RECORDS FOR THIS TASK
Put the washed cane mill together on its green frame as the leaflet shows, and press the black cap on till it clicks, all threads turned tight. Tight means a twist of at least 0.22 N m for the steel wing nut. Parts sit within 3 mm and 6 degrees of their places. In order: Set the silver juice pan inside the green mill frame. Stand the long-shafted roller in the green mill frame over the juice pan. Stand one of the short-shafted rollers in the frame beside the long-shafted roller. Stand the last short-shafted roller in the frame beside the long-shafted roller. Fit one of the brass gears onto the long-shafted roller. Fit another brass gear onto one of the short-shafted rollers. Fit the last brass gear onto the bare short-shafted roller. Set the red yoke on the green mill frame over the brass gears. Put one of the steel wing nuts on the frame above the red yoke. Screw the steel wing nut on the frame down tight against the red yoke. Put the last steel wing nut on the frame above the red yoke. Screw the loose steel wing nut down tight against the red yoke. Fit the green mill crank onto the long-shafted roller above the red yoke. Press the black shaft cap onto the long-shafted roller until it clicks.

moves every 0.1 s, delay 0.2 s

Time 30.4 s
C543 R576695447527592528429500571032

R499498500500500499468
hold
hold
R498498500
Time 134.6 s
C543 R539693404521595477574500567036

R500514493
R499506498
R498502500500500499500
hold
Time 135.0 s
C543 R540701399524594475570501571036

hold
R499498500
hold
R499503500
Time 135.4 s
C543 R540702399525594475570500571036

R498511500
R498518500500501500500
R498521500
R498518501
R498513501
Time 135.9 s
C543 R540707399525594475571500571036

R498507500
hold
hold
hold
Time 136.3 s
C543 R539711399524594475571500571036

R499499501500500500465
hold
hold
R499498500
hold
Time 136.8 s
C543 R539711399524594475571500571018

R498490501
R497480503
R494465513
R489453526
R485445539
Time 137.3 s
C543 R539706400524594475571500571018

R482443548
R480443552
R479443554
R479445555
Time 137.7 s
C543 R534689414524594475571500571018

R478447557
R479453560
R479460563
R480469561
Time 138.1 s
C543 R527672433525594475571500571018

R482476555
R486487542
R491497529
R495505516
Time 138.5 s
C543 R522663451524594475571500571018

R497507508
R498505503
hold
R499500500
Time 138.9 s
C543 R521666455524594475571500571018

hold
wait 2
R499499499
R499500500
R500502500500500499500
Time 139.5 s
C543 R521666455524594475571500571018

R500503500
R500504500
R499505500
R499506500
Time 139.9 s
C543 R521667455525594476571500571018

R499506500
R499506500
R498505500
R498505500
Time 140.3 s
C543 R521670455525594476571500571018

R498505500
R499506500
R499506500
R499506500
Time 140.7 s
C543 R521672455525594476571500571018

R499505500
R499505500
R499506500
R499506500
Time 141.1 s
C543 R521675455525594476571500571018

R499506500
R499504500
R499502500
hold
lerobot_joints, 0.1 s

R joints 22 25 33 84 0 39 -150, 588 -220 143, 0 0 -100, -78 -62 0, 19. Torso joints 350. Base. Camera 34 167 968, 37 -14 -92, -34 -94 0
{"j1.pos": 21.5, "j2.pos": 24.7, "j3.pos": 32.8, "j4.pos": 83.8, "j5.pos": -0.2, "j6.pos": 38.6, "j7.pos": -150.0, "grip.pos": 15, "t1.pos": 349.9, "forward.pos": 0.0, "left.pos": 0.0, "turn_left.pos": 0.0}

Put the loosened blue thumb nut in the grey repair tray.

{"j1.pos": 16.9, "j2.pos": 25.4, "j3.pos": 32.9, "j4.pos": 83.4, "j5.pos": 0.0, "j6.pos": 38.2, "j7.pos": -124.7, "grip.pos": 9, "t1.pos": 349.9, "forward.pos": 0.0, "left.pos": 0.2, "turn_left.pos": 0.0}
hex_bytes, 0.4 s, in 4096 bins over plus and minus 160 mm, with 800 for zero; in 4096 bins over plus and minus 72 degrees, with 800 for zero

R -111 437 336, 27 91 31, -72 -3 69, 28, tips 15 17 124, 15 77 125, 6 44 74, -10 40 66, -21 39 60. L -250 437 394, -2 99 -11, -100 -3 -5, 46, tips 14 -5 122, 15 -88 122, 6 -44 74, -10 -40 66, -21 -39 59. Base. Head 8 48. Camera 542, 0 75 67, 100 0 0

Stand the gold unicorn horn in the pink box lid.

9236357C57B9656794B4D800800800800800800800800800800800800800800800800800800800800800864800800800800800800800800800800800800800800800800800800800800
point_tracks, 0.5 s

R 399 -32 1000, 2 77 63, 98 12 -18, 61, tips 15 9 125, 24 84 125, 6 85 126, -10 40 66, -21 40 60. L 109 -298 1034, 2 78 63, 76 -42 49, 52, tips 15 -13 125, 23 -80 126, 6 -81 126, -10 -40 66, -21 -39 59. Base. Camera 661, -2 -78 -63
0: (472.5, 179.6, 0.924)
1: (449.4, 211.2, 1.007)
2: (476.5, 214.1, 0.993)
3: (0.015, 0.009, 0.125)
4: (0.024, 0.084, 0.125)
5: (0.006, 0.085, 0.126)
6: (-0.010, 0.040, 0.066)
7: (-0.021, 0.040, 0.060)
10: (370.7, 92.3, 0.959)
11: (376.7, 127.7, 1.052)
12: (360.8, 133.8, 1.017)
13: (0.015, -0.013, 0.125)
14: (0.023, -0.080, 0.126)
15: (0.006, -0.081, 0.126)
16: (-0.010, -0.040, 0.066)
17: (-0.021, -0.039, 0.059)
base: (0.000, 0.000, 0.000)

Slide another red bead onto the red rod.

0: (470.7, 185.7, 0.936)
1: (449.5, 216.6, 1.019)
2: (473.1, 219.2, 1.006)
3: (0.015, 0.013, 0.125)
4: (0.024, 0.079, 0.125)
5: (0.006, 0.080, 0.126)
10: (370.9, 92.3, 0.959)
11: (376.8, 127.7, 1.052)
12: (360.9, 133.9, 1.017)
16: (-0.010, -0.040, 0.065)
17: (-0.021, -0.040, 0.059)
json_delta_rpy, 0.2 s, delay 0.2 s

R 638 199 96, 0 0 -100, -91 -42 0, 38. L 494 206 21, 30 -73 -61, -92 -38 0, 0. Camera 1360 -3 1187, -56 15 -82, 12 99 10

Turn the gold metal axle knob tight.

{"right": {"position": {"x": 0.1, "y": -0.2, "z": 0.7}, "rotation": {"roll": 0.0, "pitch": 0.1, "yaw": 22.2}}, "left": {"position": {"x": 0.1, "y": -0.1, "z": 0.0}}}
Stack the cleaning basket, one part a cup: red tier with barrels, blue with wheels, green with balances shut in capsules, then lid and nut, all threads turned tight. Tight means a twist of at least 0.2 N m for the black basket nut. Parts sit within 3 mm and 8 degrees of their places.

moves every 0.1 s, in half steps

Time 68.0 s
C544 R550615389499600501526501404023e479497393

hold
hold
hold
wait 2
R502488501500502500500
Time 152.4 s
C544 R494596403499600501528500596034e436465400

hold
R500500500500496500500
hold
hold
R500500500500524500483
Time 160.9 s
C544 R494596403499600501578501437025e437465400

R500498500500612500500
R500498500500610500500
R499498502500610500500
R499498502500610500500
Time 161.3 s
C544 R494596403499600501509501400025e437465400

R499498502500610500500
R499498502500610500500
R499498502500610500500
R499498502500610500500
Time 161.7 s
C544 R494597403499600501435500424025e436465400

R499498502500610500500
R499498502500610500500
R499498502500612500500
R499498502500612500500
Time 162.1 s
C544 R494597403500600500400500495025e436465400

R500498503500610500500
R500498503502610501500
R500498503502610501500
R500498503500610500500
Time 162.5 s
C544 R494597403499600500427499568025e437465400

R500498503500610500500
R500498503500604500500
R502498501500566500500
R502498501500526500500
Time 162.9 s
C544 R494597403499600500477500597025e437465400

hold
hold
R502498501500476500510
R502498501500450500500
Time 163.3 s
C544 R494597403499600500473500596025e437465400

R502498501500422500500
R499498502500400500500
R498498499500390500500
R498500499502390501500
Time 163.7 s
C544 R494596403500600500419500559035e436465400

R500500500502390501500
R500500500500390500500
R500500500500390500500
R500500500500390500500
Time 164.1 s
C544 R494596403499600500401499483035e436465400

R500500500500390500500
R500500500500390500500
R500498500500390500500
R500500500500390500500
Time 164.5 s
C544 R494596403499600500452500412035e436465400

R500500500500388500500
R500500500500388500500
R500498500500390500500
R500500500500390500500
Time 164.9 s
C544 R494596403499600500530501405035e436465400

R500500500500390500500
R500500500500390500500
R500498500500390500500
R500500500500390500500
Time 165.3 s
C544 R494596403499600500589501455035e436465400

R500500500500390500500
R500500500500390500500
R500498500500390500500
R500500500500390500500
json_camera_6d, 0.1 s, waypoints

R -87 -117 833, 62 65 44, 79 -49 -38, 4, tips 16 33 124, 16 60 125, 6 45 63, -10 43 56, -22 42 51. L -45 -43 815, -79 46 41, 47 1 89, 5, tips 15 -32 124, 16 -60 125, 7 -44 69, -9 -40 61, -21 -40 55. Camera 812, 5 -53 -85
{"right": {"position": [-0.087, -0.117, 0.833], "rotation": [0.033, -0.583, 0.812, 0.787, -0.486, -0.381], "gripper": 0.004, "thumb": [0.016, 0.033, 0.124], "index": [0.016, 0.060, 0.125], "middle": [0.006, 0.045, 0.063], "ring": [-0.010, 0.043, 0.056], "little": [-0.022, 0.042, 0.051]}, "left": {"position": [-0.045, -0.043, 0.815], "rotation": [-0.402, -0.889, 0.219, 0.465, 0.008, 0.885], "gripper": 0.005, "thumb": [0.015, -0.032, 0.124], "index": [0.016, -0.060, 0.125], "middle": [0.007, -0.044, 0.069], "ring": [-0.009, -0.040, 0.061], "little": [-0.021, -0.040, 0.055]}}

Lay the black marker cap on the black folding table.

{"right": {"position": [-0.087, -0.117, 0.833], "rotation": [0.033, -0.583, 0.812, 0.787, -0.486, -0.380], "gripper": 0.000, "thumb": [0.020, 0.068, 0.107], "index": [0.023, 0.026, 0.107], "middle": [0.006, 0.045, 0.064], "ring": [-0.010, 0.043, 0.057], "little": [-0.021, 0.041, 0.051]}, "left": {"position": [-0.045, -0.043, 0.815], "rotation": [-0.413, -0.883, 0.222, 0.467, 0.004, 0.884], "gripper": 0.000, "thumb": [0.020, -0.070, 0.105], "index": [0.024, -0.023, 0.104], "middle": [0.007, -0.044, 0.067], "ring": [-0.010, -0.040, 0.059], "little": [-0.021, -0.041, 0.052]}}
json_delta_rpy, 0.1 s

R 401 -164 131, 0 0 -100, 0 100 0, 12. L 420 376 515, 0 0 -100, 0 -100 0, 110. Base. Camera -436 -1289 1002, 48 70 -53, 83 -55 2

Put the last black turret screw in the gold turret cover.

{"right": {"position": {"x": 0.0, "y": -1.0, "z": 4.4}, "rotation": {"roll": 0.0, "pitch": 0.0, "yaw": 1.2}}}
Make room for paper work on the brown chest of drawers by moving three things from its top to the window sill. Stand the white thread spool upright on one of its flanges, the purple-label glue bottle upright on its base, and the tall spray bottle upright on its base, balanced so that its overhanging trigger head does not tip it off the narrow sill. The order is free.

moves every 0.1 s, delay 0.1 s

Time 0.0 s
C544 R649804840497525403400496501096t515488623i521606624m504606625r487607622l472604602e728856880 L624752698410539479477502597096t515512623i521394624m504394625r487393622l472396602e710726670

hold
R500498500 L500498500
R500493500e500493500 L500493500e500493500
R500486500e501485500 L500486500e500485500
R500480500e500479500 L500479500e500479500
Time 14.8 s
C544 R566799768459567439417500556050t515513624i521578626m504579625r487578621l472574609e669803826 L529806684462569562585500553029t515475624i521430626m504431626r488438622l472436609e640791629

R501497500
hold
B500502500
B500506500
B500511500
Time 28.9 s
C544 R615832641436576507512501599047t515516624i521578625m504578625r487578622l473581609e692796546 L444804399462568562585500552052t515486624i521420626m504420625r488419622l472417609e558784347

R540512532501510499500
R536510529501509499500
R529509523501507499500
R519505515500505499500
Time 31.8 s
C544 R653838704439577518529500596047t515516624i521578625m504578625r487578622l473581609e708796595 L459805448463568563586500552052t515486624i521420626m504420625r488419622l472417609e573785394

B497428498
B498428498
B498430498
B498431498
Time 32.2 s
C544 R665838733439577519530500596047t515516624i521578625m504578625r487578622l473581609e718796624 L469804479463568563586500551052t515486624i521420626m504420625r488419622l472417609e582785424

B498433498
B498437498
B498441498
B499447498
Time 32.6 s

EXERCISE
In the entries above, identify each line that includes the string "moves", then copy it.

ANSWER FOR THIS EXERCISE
moves every 0.1 s, delay 0.2 s
moves every 0.1 s, in half steps
moves every 0.1 s, delay 0.1 s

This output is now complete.